CHAPTER V.
WHAT SHALL I DO?
No man ever made an ill-figure who understood his own talents, nor a good one who mistook them. —Swift.
Blessed is he who has found his work,—let him ask no other blessing. —Carlyle.
Whatever you are by nature, keep to it; never desert your line of talent. Be what nature intended you for, and you will succeed; be anything else, and you will be ten thousand times worse than nothing. —Sydney Smith.
He who is false to present duty breaks a thread in the loom, and will find the flaw when he may have forgotten its cause. —Beecher.
I am glad to think
I am not bound to make the world go round;
But only to discover and to do,
With cheerful heart, the work that God appoints.
—Jean Ingelow.
"Do that which is assigned you," says Emerson, "and you cannot hope too much or dare too much. There is at this moment for you an utterance brave and grand as that of the colossal chisel of Phidias, or trowel of the Egyptians, or the pen of Moses or Dante, but different from all these."

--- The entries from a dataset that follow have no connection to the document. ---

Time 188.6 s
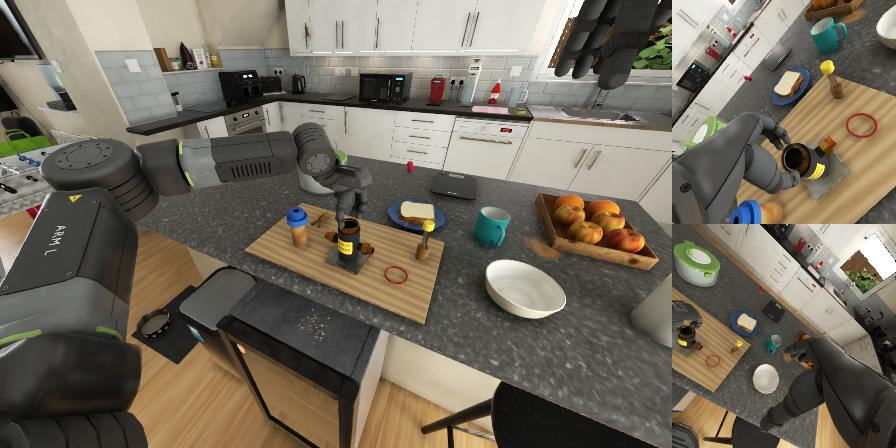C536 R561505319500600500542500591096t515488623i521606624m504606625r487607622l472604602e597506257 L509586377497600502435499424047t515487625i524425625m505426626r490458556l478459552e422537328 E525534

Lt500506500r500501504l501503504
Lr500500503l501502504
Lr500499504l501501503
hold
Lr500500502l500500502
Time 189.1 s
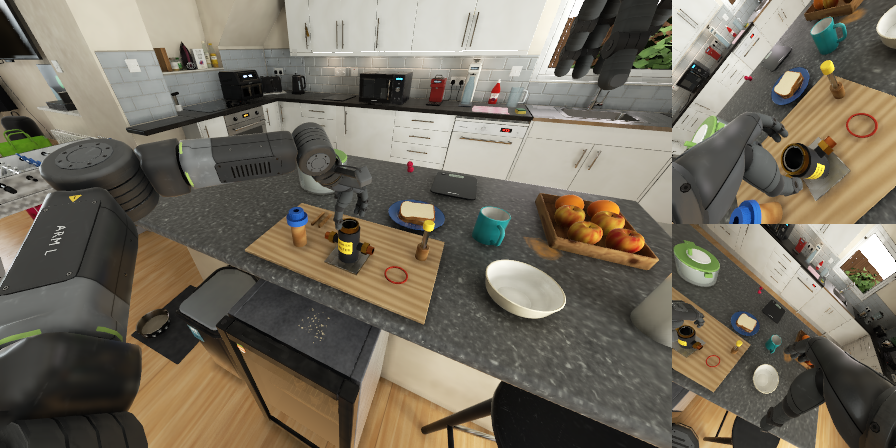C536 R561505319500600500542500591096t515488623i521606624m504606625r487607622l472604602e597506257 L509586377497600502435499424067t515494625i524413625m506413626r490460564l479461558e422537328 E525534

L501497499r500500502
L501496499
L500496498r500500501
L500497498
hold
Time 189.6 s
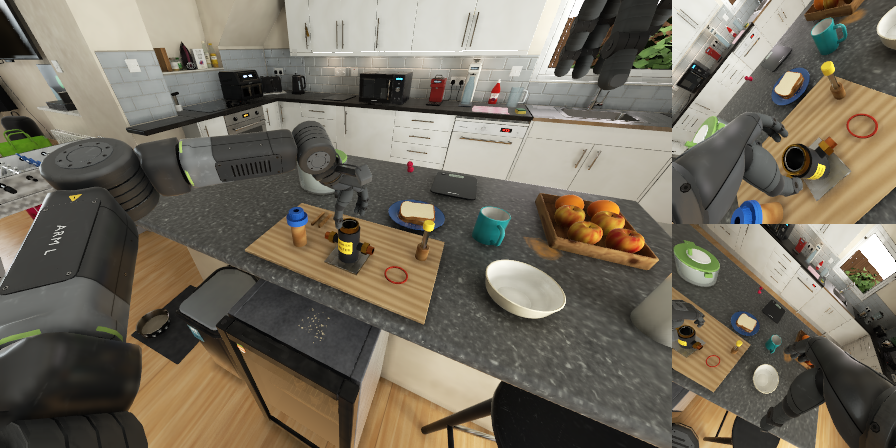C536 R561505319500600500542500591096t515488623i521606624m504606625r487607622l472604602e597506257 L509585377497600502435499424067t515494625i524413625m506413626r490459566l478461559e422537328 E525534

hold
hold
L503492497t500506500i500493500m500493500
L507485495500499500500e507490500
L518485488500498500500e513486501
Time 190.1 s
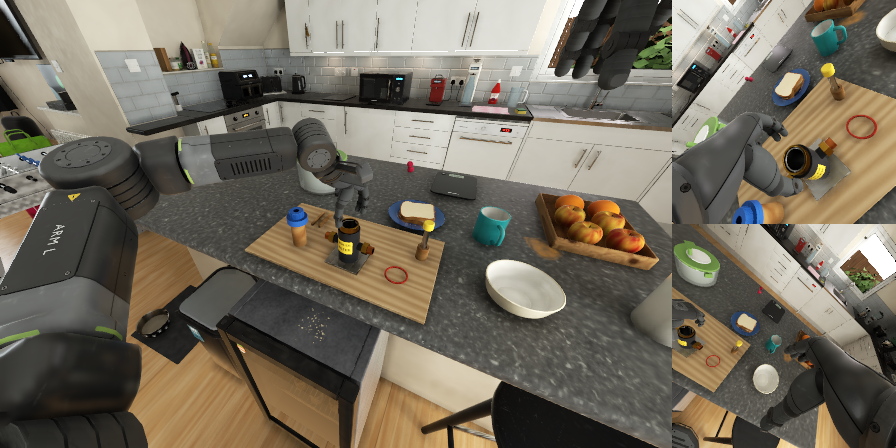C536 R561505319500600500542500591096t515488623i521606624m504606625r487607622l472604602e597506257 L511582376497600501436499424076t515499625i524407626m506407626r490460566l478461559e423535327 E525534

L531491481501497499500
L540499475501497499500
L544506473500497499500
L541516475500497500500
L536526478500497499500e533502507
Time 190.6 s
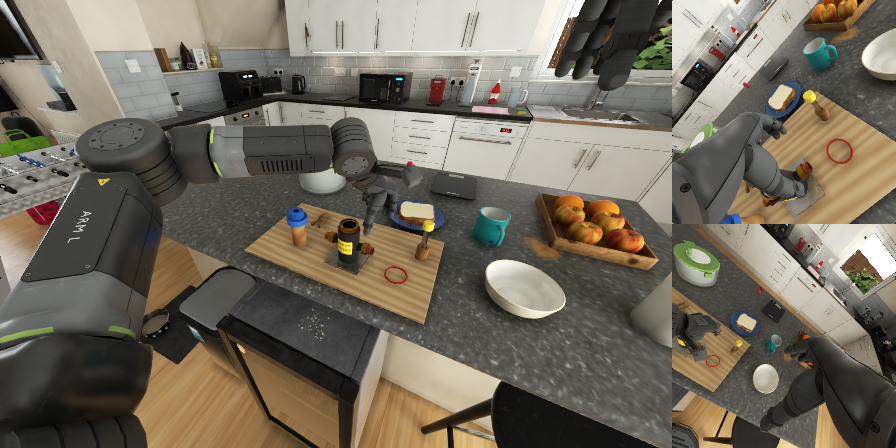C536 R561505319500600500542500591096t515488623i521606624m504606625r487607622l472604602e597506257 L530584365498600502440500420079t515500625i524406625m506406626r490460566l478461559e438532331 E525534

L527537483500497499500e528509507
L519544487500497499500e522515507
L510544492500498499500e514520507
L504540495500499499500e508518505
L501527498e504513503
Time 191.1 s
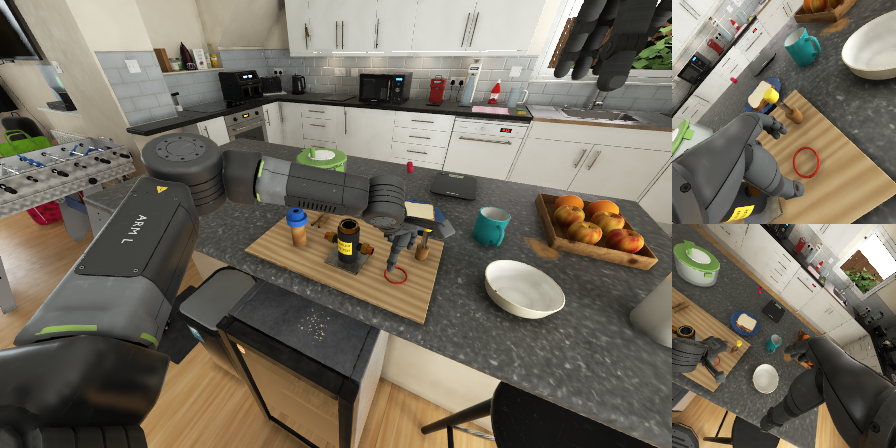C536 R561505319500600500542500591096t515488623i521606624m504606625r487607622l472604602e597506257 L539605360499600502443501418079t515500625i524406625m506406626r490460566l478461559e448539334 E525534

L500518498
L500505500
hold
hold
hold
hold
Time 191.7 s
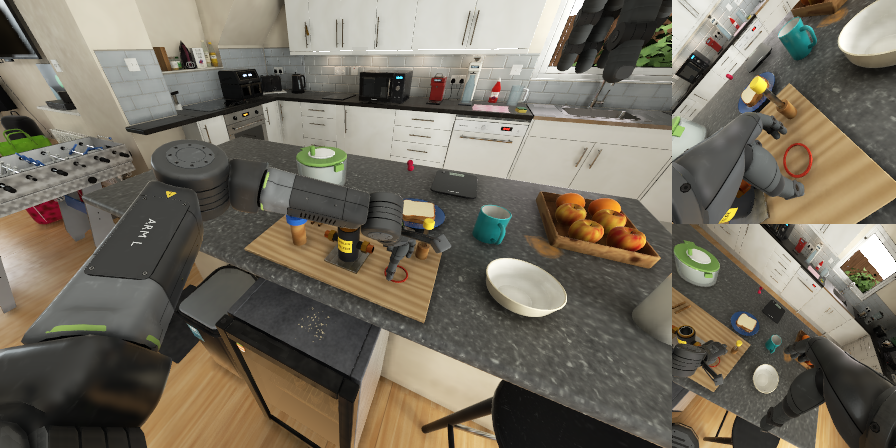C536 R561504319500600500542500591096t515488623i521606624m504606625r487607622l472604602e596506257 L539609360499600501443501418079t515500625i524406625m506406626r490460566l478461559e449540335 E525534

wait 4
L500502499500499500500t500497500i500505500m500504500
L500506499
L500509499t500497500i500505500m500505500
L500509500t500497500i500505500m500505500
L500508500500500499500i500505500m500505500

"I felt that I was in the world to do something, and thought I must," said Whittier, thus giving the secret of his great power. It is the man who must enter law, literature, medicine, the ministry, or any other of the overstocked professions, who will succeed. His certain call—that is, his love for it, and his fidelity to it—are the imperious factors of his career. If a man enters a profession simply because his grandfather made a great name in it, or his mother wants him to, with no love or adaptability for it, it were far better for him to be a day laborer. In the humbler work, his intelligence may make him a leader; in the other career he might do as much harm as a boulder rolled from its place upon a railroad track, a menace to the next express.
Lowell said: "It is the vain endeavor to make ourselves what we are not, that has strewn history with so many broken purposes, and lives left in the rough."